Performance-oriented narrative
Writing in 1936, Walter Benjamin lamented the decline of story telling, which he believed was initiated by the rise of the novel: ‘The storyteller takes what he tells from experience - his own or that reported by others. And he in turn makes it the experience of those who are listening to his tale’.12 Benjamin makes an important distinction between embodied, collective listening to stories, contrasting them with the isolation of writing. Oral history, despite the injunction to interviewers to remain unobtrusive, is nevertheless a dialogue. The resulting document is a co-constructed narrative of answers to questions, so that the researcher may understand the participant’s world-view.
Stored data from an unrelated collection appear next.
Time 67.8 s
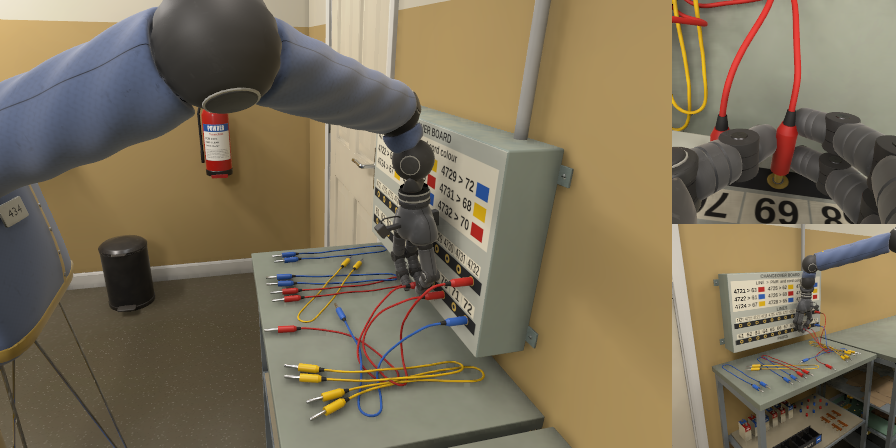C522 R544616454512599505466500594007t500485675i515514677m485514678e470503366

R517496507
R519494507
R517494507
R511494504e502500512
A compelling characteristic of the dialogic encounter is a combination of the pace of reflective conversation with the physicality of voices. When we listen to interviews, they seem to be transmitting from some liminal, undefined space. In fact, radio, television, and the internet are still the dominant technological metaphors for our apprehension of the metaphysics of ‘presence’.13
Oral histories are situated dialogues and the contexts of their production need to be understood in order to explore their meanings: ‘who is saying what, to whom, for what purpose, and under what circumstances?’14 Consequently, they are always in a sense ‘performed’ narratives, by both interviewee and interviewer. Since participants in the V&A project know that their interviews will be deposited in the Museum’s Archive, this knowledge is integral to the formation of the interview. It influences both the kinds of questions that are asked and how they are answered. They might be an occasion to ‘set the record straight’, but more often they provide the opportunity to reflect in detail on the past. Interviewees’ awareness of their accounts as historical records is further enhanced if they are themselves historians, or work in an institution such as a museum. Another factor is that Museum personnel are public servants; when Barbara Morris worked for the V&A, the museum’s employees were part of the Civil Service. Taking part in the oral history project, therefore, becomes in effect an aspect of museum ‘work’, an engagement with and contribution to its ‘heritage’.
In a previous, unpublished interview with former V&A colleague, Anthony Burton, Barbara Morris had given an account of the Nevin affair, but since both Burton and Morris already knew what had happened and how it had come about, there was no need to dwell on the details. When the case came to trial, it was no doubt much discussed within the Museum. It was, therefore, a story that had been told before but that does not mean it was always the same story, told in the same way. Each telling will have been specific to its context. Oral history elicits a specific form of story telling, or what Portelli has coined as history-telling, ‘a form of verbal art generated by the cultural and personal encounter in the context of fieldwork’.15 Morris’ version presented in the life history is self-consciously as complete and detailed as possible. It contrasts with her account to Burton because it is not a set of reminiscences between colleagues. For the oral history project, the account functions as an archival document in which the participant performs their storytelling authority as ‘curator at the V&A’ to a researcher to whom events and actions must be explained.
Content-oriented document
In his own version of the Nevin affair, published before the release of the papers in 2009, Burton draws on the newspaper articles of the time, quoting examples of the extent and variety of objects found in the culprit’s home as well as the audacious comedy of Nevin allegedly having hidden swords inside his trousers pretending his stiff walk was due to Army training injuries.16 Barbara Morris’ version therefore provided the details of a story that might otherwise never have been told in full. Morris’ version is remarkable for its length of twenty-three minutes out of a total recording of approximately seven and half hours. Why does this event play such a major role? It appears in the middle of our second session on 16 February 2009. A previous reference to it had appeared at the end of our first session on 26 January in response to a question about the requirement that museum civil servants sign the Official Secrets Act.17 Material already in the public domain was not subject to the Act, which Morris explains by stating that, ‘At the time of the Nevin thing, of course it was in the papers because he was prosecuted by the police’. At this point, I do not take up the reference to Nevin because Morris is explaining the role of the Board of Survey which was to oversee the disposal (or transfer) of Museum objects.18 So my next question returns to the workings of the Board of Survey but Morris is unable to tell me more.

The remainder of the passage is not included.